Déchirures (extraits)

Par Thomas Hahn

Infatigable voyageuse, Maya ramasse des boîtes écrasées ou des tampons traditionnels pour en composer les multiples strates d’œuvres qui tiennent du collage, de la peinture, de l’imprimerie et des arts plastiques.

Elle sillonne le monde et range ses tableaux, par centaines, dans les placards de son atelier. Impossible d’exposer toute cette production prolifique, malgré deux expos par an, en moyenne. Combien d’œuvres aussi abouties sont condamnées à rester confidentielles ? Il lui arrive de subir des retours qui la surprennent et lui révèlent la profondeur de son engagement politique, de la chape de plomb qui règne. Elle eut le malheur – ça tombait mal – d’exposer en octobre 2001 des tableaux créés des années auparavant, laissant deviner un hypothétique effondrement de certains symboles du capitalisme comme des notations de valeurs boursières, ironiquement intitulés Beau fixe sur New York et Effritement. Elle adore travailler en séries. Mais il y a eu pire en créations piégées par l’horreur de l’attentat.
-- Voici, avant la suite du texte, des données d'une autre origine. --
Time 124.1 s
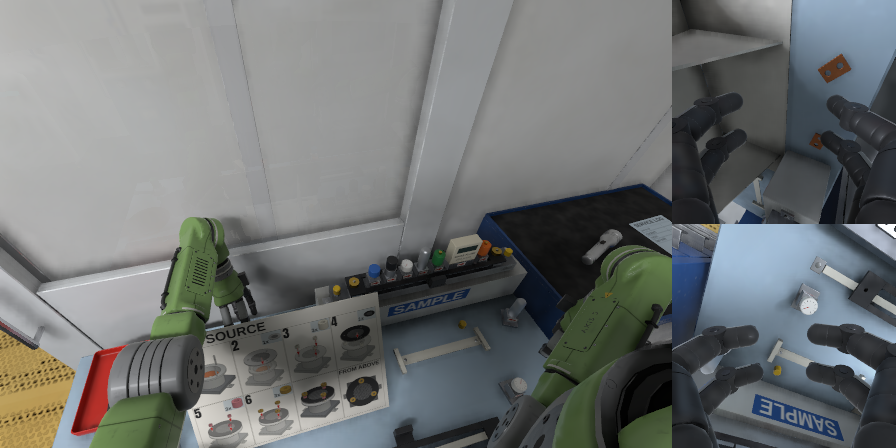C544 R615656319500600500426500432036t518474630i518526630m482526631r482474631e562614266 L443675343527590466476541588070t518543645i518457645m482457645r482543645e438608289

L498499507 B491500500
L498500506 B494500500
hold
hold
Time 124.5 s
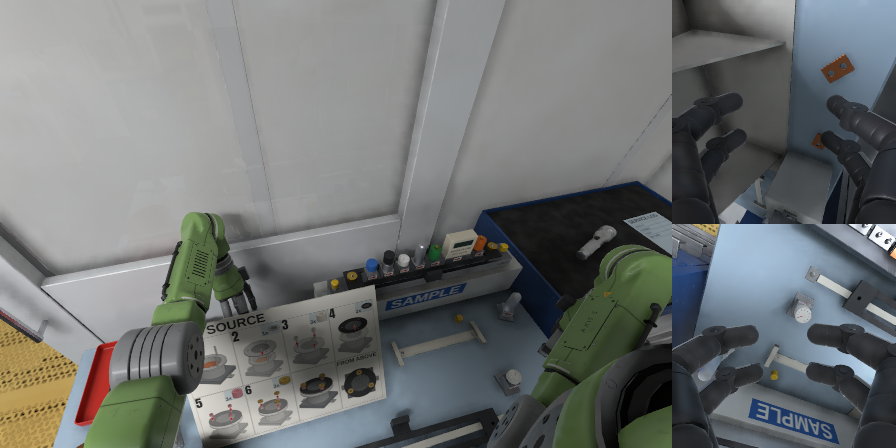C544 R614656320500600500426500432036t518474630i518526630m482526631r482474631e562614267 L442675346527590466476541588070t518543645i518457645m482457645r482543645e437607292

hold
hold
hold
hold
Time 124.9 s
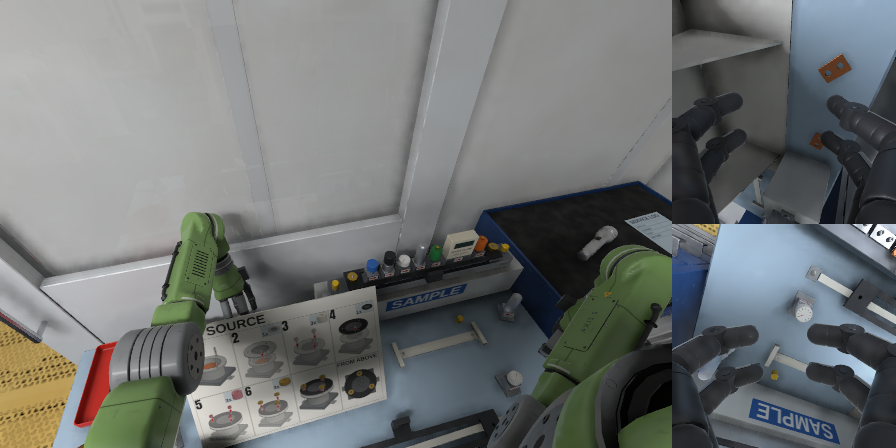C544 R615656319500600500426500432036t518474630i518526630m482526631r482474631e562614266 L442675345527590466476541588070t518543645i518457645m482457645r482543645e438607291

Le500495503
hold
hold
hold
En arts, en blagues, et surtout dans la pub. « On m’a presque traitée comme si j’étais le terroriste qui avait fait exploser les tours jumelles. » Loin d’être une activiste politique, Maya est une artiste humaniste, amoureuse des cultures anciennes. Naïve ? Il lui manque un côté plus militant pour se faire connaître à travers les circuits des arts politiquement identifiables. Mais puisqu’elle préfère la liberté et la recherche personnelle, cette autodidacte (« tant que c’est possible, avec tout ce qu’on ramasse par la vie ») expose soit en Provence, soit à Marrakech. Le Parisien (pas le journal, l’habitant) a la surprise de trouver (aussi improbable que ce soit), dans une maison avignonnaise, entre quelques guitares et un potager, une œuvre qui traverse magistralement les styles, les techniques, les cultures. Au fil des décennies, Maya a traversé des périodes contradictoires, jusqu’à l’abstraction absolue. Mais jamais elle n’a lâché un mode d’expression pour un autre sans avoir poussé la recherche à un point où tout était dit, la messe incluse. L’occasion de travailler in situ ne se pose pas souvent. Mais elle a monté des stèles de cartons, ramassés dans la rue, dans les carrières des Baux (« un lieu chargé, où Cocteau a tourné Le Testament d’Orphée »), et accroché des tableaux géants créés pour le lieu à la chapelle des Célestins d’Avignon.
Recyclage et compostage transitent entre le jardinage domestique et des œuvres à vocation d’une world music picturale. Maya recycle les résidus de la société de consommation et d’information. Quand elle fabrique ses papiers « rugueux, frustes », dans lesquels on retrouve ensuite des résidus lisibles en sanskrit, hébreu ou arabe, elle broie le matériau de départ avec son mixer de cuisine. Au toucher, on peut prendre ses papiers pour des tissus ou des peaux. Elle rapporte aussi des papiers de ses voyages en Inde, en Birmanie ou ailleurs. Elle ne refuse pas une note spirituelle ou mystique. Elle se dit « occidentale par accident », ce qui veut dire aussi consommatrice honteuse. Artiste, elle a le bonheur de sublimer sa culpabilité par l’emploi d’objets « ramassés par terre, rejetés, malmenés, écrasés par les voitures et le temps. J’essaie de leur rendre vie d’une autre façon, en travaillant sur la mémoire, sur la trace. L’œuvre est déjà là ». C’est donc social. Elle utilise des tampons qui servent à imprimer des tissus traditionnels, « des tampons qui ont vécu, qui ont servi, qui sont le reflet d’une vie qui disparaît ».
Ses tableaux les plus figuratifs sont des séries sur les femmes voilées, sous-tendues par des reflets de journaux hébreux, et exposées jusqu’ici au Maroc. De culture juive, elle aime à explorer les parallèles entre les mondes hébreu et arabe avouant le peu d’attrait qu’exerce sur elle l’État d’Israël, « beaucoup trop américanisé ». Le rapport à la burka aussi est complexe. Les images esthétiques de femmes dans leurs « tentes » sont aussi porteuses de « la force du sacré dans ce qu’on ne peut museler ».
Il fut un temps où elle était danseuse. Mais aussi étudiante aux beaux-arts d’Avignon. Cela dura deux ans pour les beaux-arts, mais elle pouvait se défouler dans l’atelier de l’un de ses profs. « C’était le capharnaüm total. Tout était permis. On nous laissait faire, sans nous juger. » On verra une (minime) partie des résultats d’un parcours de vie d’artiste agitée à la galerie Peinture Fraîche (juste en face de cet endroit précieux et étonnant qu’est le Club des poètes).